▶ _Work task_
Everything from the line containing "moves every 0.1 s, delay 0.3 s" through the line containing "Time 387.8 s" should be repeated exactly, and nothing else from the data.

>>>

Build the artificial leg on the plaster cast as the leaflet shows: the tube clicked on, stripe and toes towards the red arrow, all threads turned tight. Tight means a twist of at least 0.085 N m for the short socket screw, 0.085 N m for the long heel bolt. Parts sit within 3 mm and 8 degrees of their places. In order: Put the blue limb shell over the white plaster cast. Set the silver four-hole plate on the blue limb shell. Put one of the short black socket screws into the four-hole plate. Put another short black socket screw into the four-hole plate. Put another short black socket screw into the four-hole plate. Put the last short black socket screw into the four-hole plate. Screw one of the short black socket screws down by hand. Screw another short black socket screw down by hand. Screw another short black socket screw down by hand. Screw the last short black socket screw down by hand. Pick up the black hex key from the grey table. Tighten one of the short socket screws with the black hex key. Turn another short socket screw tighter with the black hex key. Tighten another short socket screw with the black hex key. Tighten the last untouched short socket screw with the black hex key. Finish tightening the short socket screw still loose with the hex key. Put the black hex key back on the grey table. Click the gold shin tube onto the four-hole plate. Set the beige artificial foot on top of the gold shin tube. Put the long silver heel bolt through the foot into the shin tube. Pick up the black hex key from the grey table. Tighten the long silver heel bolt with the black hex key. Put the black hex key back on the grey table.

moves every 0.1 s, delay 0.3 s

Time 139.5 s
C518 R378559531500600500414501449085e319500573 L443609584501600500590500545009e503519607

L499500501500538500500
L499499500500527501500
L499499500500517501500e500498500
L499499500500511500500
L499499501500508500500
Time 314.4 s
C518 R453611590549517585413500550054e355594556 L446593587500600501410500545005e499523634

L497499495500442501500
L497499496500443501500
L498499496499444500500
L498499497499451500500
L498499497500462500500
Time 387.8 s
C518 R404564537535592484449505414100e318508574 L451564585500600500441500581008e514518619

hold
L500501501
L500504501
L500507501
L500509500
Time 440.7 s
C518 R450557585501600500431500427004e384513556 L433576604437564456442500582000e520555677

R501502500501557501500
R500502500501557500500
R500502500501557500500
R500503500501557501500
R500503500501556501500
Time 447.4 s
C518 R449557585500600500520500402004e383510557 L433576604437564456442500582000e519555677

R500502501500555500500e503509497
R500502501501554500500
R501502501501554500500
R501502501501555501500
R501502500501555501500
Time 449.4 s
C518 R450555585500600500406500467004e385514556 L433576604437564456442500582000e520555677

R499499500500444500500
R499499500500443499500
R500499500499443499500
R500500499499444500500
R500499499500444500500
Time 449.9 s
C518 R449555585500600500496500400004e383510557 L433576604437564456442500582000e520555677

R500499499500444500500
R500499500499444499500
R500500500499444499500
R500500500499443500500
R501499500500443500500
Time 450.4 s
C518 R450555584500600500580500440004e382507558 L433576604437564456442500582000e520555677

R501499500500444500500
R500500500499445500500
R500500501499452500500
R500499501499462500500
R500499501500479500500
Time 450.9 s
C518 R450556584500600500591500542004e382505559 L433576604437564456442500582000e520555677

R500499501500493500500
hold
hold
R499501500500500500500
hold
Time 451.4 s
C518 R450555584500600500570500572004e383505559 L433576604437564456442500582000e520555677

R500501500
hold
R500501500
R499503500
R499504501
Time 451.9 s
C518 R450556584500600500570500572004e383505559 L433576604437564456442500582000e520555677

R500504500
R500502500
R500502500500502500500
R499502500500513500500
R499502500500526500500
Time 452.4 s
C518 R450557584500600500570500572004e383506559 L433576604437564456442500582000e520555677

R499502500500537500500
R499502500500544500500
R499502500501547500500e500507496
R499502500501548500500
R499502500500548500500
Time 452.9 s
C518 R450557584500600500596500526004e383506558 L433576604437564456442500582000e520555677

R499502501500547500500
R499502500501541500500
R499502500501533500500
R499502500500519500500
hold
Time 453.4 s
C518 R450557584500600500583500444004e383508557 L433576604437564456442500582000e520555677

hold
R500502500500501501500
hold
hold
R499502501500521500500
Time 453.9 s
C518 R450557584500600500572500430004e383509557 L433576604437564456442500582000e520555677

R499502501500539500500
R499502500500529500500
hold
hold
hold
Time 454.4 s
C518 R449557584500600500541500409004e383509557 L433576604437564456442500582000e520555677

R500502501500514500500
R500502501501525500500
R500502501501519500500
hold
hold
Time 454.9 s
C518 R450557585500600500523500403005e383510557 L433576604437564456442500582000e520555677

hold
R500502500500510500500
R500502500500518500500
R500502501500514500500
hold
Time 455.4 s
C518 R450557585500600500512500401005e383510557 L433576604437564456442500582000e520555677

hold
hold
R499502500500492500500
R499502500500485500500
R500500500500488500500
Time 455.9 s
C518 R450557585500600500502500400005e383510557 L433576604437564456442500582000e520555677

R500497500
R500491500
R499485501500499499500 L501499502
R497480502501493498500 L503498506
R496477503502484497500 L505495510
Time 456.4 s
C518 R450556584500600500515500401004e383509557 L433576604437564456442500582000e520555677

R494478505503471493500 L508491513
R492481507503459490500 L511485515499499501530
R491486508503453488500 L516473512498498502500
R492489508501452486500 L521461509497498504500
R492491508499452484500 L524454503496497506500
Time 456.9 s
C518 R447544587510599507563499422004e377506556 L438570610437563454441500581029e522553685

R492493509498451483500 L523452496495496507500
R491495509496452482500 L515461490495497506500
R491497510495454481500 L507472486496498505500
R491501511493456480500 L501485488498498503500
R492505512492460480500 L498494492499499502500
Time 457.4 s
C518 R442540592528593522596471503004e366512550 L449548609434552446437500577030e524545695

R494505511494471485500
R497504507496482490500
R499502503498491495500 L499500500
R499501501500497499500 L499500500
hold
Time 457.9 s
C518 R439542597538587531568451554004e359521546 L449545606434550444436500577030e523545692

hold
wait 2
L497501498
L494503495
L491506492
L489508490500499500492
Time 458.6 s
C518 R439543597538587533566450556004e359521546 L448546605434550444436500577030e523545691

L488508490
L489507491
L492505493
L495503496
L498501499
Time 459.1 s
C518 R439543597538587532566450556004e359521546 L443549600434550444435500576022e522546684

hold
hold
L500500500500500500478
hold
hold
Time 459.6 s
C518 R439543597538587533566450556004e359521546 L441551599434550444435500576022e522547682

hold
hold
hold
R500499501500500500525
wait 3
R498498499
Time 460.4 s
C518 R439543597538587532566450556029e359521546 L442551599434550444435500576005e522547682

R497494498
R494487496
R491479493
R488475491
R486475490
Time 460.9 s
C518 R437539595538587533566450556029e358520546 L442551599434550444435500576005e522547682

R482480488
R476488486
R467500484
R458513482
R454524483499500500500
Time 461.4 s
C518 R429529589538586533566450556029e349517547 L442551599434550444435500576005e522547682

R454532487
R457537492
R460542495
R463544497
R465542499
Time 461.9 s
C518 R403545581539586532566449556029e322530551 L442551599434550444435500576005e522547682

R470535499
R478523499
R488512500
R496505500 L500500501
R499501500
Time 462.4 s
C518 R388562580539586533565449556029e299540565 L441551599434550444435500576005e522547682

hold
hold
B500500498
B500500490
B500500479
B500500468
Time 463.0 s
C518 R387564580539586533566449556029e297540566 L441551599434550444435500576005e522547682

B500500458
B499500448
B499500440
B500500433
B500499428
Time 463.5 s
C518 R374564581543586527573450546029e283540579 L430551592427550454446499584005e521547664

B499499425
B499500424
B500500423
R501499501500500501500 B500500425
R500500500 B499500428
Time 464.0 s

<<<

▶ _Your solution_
moves every 0.1 s, delay 0.3 s

Time 139.5 s
C518 R378559531500600500414501449085e319500573 L443609584501600500590500545009e503519607

L499500501500538500500
L499499500500527501500
L499499500500517501500e500498500
L499499500500511500500
L499499501500508500500
Time 314.4 s
C518 R453611590549517585413500550054e355594556 L446593587500600501410500545005e499523634

L497499495500442501500
L497499496500443501500
L498499496499444500500
L498499497499451500500
L498499497500462500500
Time 387.8 s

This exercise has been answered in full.